С мая 1943 года по январь 1944 года я провел на Пулковских высотах. Добрая половина разбойничьих снарядов летела на Ленинград над нашими головами.
Ясными утрами, тихими вечерами много раз слышал я в небе шелест вражеских снарядов. Иногда на разбой прилетали «мессершмитты». Они взлетали с Гатчинского аэродрома и на малых высотах подходили к Пулковской высоте. Наш передний край в таких случаях взрывался ружейно-пулеметным огнем. «Мессеры» легко взмывали вверх и резвились затем в пригородном пространстве, вызывая общую ярость.
В одну из августовских ночей на гребне восточного ответвления центральной высоты, среди могильных надгробий, появилась зенитная батарея. За ночь расчеты зарылись в землю и изготовились к стрельбе.
Весь день все кругом были в напряженном ожидании. К вечеру, как обычно, появилась пара «мессершмиттов». Они шли прямо на батарею. Четырехорудийный залп был для них полнейшей неожиданностью. Один «мессер» клюнул носом, задымил, с трудом развернулся и, вихляя, потянул к себе. Второй заметался, развернулся над самой землей и также убрался восвояси. На три дня воцарилась предгрозовая тишина.
Мы тогда вели ночной образ жизни. Днем отсыпались.
На четвертый день, около четырех часов дня, меня разбудил сильный грохот. Землянка вздрогнула, меня бросило к стене. Тамбур обрушился. Едкий дым и пыль залепили глаза. Выскочив наружу, наблюдаю картину: на огневой позиции батареи бушует огненный смерч, штабная землянка роты обрушена, из-под наката извлекают людей.
Артналет продолжался ровно полчаса. К вечеру прилетел «юнкере». Сделал два круга над поверженной батареей и удалился. Ночью остатки батареи эвакуировали.
Через два дня под склоном центральной высоты, где от Пулковского шоссе начинается ответвление дороги на Пушкин, установили двухорудийную дальнобойную батарею. Площадки для орудий основательно углубили, возвели над ними бревенчатые срубы, засыпали их землей и тщательно замаскировали. В урочное время батарея открыла огонь. Он достигал Гатчинского аэродрома и лишил немцев возможности им пользоваться. Кроме того, батарея вступила в борьбу с вражескими орудиями, обстреливавшими Ленинград.

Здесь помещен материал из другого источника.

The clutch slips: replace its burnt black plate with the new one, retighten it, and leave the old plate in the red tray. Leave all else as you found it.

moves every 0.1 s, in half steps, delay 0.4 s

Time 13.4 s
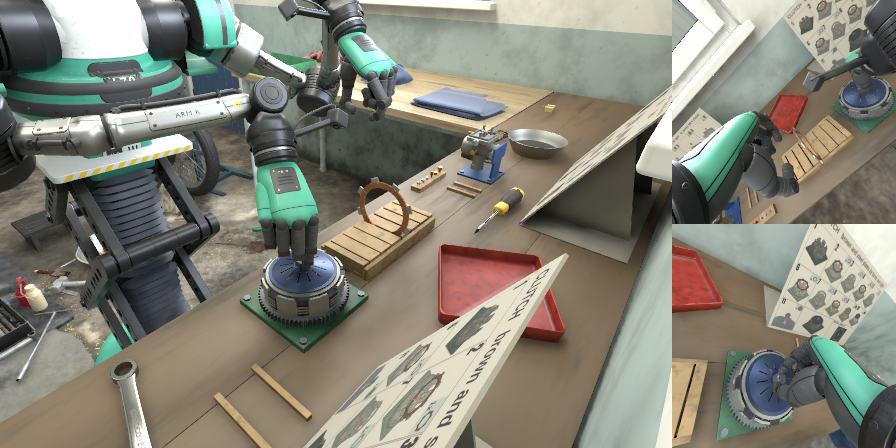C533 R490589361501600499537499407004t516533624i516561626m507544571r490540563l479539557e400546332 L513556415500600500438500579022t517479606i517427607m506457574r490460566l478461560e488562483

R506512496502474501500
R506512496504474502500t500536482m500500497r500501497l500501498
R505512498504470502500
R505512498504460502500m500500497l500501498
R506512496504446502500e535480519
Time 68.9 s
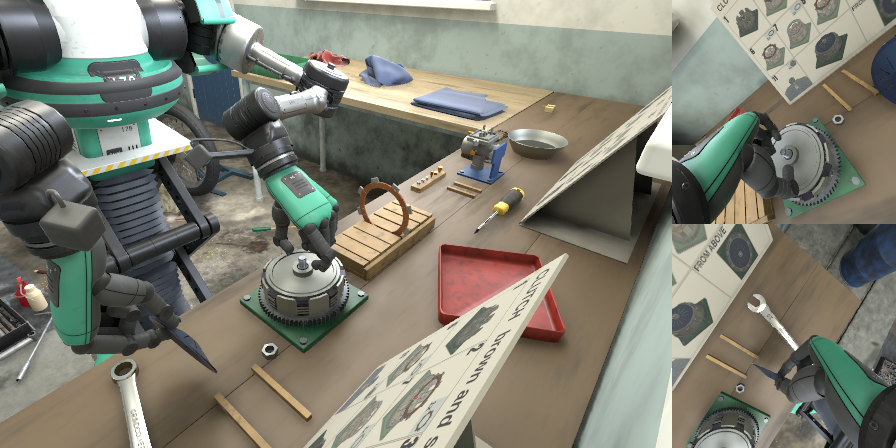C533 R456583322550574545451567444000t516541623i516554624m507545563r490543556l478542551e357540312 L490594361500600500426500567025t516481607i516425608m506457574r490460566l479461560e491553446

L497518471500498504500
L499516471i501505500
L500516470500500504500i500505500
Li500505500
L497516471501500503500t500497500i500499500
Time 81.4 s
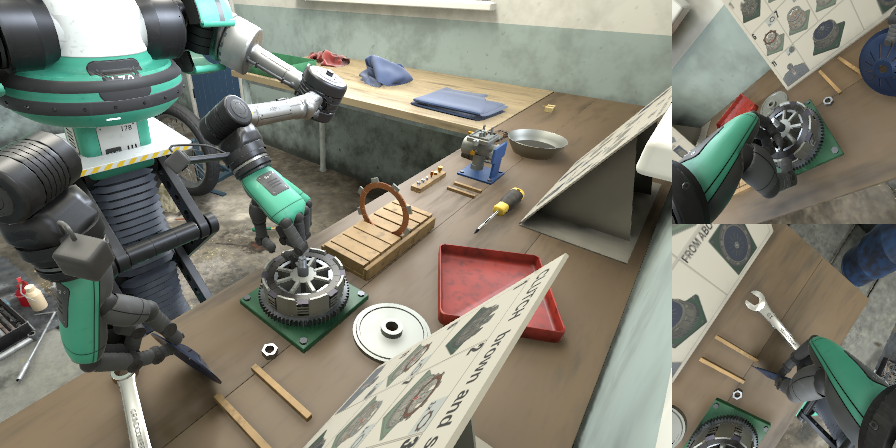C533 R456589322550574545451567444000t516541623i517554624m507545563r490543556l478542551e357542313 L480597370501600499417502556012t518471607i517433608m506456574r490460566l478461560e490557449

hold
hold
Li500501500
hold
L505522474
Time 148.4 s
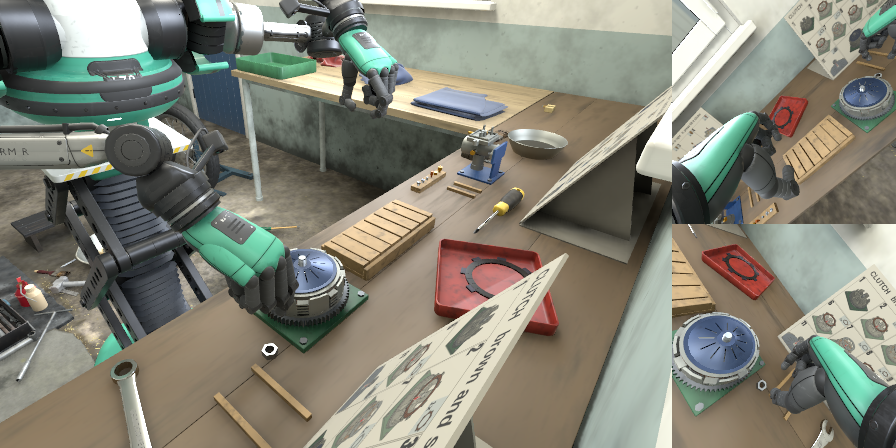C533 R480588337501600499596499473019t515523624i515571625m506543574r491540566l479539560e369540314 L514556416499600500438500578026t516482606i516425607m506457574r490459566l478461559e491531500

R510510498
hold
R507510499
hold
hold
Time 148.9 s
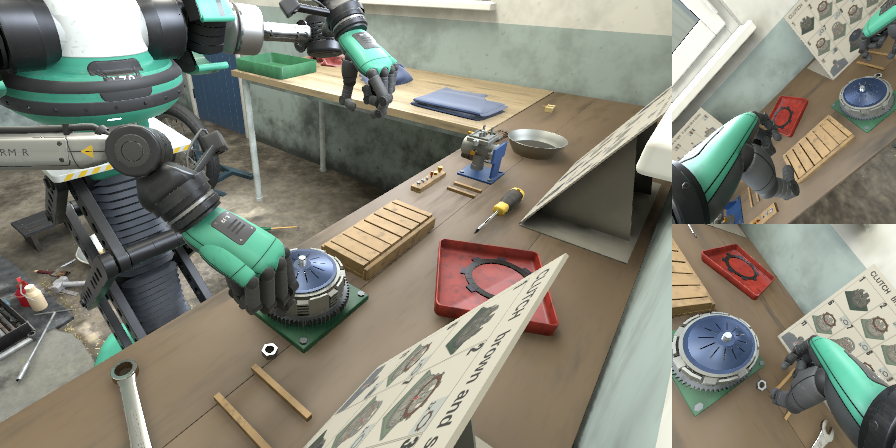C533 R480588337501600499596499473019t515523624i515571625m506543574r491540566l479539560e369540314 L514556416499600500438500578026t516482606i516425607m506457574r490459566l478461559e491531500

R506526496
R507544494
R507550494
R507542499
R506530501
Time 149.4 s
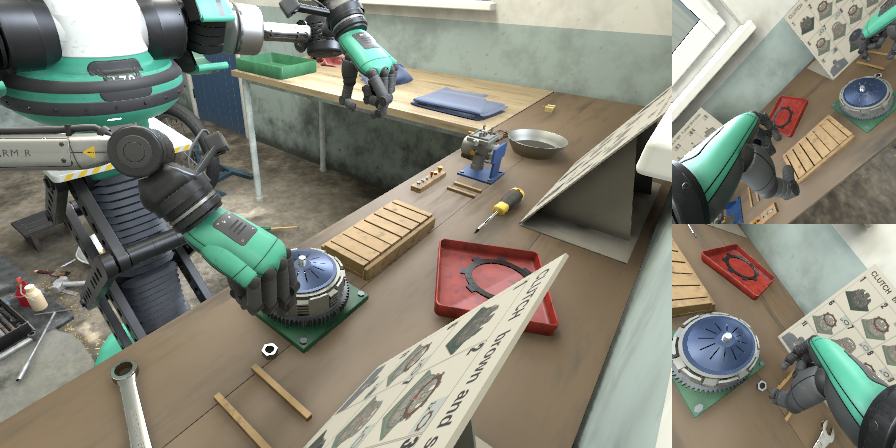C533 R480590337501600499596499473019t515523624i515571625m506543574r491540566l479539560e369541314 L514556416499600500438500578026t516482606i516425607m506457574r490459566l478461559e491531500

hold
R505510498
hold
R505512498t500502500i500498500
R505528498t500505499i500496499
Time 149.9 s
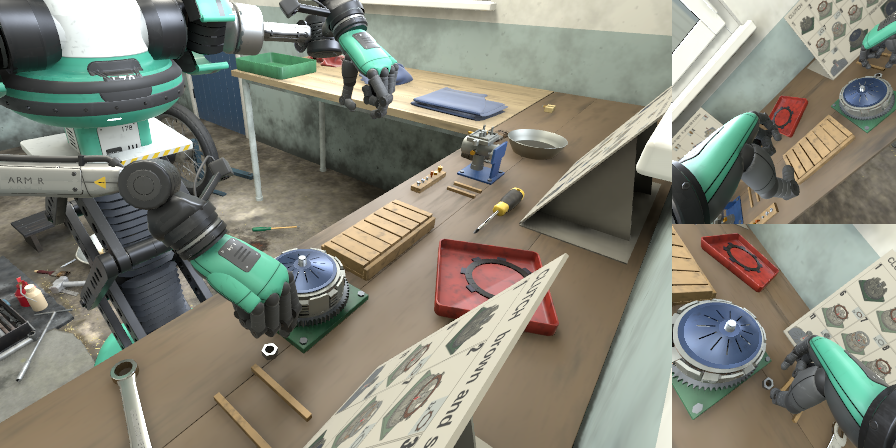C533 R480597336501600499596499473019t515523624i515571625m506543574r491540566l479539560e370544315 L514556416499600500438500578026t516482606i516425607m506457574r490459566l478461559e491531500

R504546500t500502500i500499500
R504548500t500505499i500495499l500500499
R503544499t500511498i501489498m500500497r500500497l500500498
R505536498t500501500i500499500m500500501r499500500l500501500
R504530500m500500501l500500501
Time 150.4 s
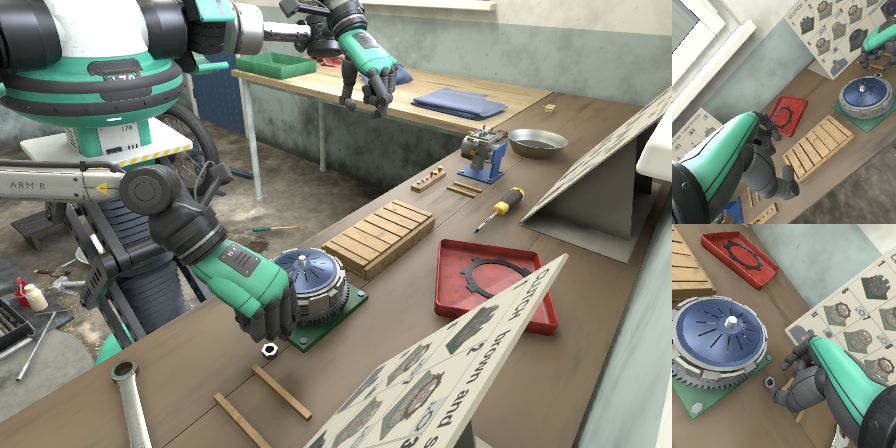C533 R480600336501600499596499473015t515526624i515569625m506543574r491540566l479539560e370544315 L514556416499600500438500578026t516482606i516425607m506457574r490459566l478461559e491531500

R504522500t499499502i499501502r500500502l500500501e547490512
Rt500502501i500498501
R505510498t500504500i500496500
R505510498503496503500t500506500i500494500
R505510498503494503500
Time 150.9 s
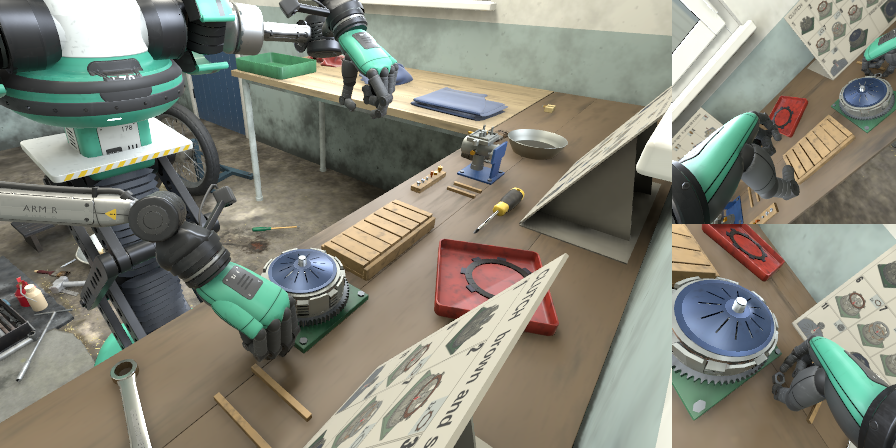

Эти две пушки воевали столь успешно, что, наверное, стали бельмом в глазу у врага. Десятки снарядов ежедневно обрушивал неприятель на нашу батарею. Всех калибров. Особенно зловещим был огонь их 410-миллиметровой мортиры. Далеко, где-то в стороне Тайцев, возникал глухой, протяжный гул. Через несколько секунд воздух начинал вибрировать. Гул нарастал. В небе возникал темный сгусток. Становился черным пятном и по крутой траектории низвергался на землю. Она вздрагивала, колебалась под ногами. Воронки после разрыва достигали трехметровой глубины. Страшно попасть под такой снаряд!
Немецкие снаряды падали кучно, но цели не достигали. Склон высоты защищал батарею от настельного огня, а навесной почему-то до цели не дотягивал. Зато как доставалось кладбищу! Когда сейчас я смотрю на надгробные его камни, то невольно качаю головой. Но это между нами: нельзя вселять сомнение в души тех, кто продолжает носить цветы на дорогие могилы.
Сотни снарядов обрушил враг всего на два наших орудия. Сколько жизней ленинградцев, сколько зданий сохранили артиллеристы и остались непобежденными! Мы по достоинству оценили уже тогда значение контрбатарейной борьбы с врагом.
Батарею сняли с позиции потому, что на Пулковские высоты стали подходить и зарываться танки. Исподволь готовилась операция по разгрому врага у стен Ленинграда.